Use XRoadMetricsOpendataVHost myhost.mydomain.org

After these changes you must restart Apache:

sudo apache2ctl restart

And then you can test accessing the Opendata UI by pointing your browser to https://myhost.mydomain.org/

The instructions above should be sufficient for simple use cases. For more advanced Apache configurations, e.g. to add more allowed alias names for the host, you need to modify the apache configuration template in /etc/apache2/conf-available/xroad-metrics-opendata.conf.

Settings profiles

The opendata module can show data for multiple X-Road instances using settings profiles. For example to have profiles DEV, TEST and PROD create three copies of the setting.yaml file named settings_DEV.yaml, settings_TEST.yaml and settings_PROD.yaml and change the xroad-instance setting in the files.

Then you can access different X-Road instances data by selecting the settings profile in the url:

https://myhost.mydomain.org/       # settings from settings.yaml
https://myhost.mydomain.org/DEV/   # settings from settings_DEV.yaml
https://myhost.mydomain.org/TEST/  # settings from settings_TEST.yaml
https://myhost.mydomain.org/PROD/  # settings from settings_PROD.yaml

Anonymizer Module

After a fresh installation the PostgreSQL database is empty. Setup and run Anonymizer module to upload anonymized data into the database.

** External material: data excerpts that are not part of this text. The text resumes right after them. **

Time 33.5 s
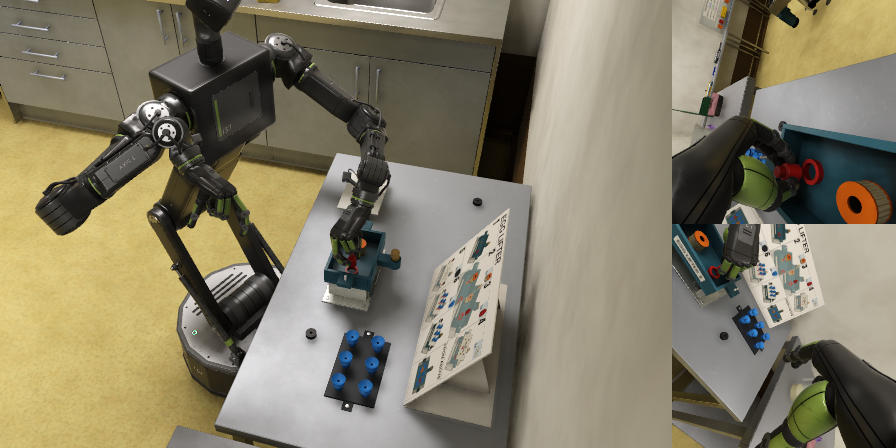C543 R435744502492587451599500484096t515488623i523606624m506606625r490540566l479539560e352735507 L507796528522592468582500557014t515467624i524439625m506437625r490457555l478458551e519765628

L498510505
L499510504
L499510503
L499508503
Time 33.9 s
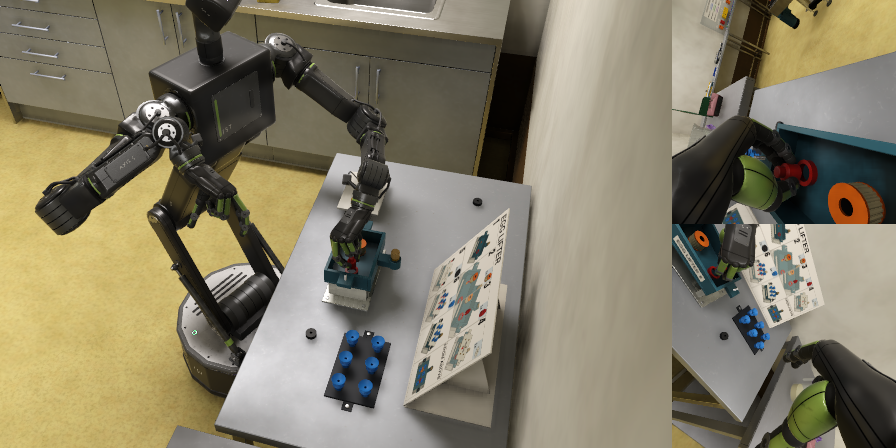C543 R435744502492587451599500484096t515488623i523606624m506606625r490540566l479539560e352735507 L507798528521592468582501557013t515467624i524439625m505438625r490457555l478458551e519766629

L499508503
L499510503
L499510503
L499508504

Opendata Interface documentation

Opendata provides a simple GUI to query daily anonymized logs and relevant metafeatures. User Guide can be found from ==> here <==.

Opendata provides a simple API to query daily anonymized logs and relevant metafeatures. Documentation can be found from ==> here <==.

Monitoring and Status

Logging

The settings for the log file in the settings file are the following:

xroad:
  instance: EXAMPLE

#  ...

logger:
  name: opendata
  module: opendata

  # Possible logging levels from least to most verbose are:
  # CRITICAL, FATAL, ERROR, WARNING, INFO, DEBUG
  level: INFO

  # Logs and heartbeat files are stored under these paths.
  # Also configure external log rotation and app monitoring accordingly.
  log-path: /var/log/xroad-metrics/opendata/logs

The log file is written to log-path and log file name contains the X-Road instance name. The above example configuration would write logs to /var/log/xroad-metrics/opendata/logs/log_opendata_EXAMPLE.json.

The opendata module log handler is compatible with the logrotate utility. To configure log rotation for the example setup above, create the file:

sudo vi /etc/logrotate.d/xroad-metrics-opendata

and add the following content :

/var/log/xroad-metrics/opendata/logs/log_opendata_EXAMPLE.json {
    rotate 10
    size 2M
}

For further log rotation options, please refer to logrotate manual:

man logrotate

Heartbeat

The settings for the heartbeat file in the settings file are the following:

xroad:
  instance: EXAMPLE

#  ...

logger:
  #  ...
  heartbeat-path: /var/log/xroad-metrics/opendata/heartbeat

The heartbeat file is written to heartbeat-path and hearbeat file name contains the X-Road instance name. The above example configuration would write logs to /var/log/xroad-metrics/opendata/heartbeat/heartbeat_opendata_EXAMPLE.json.

The heartbeat file consists last message of log file and status

  • status: possible values "FAILED", "SUCCEEDED"

The heartbeat is updated every time that end-users make calls to the opendata API. If the end-user traffic is infrequent, the heartbeat can be updated manually by curling the opendata module's heartbeat API e.g. periodically in a cronjob.

Metrics statistics

Endpoint

GET api/statistics will return statistical data stored in database.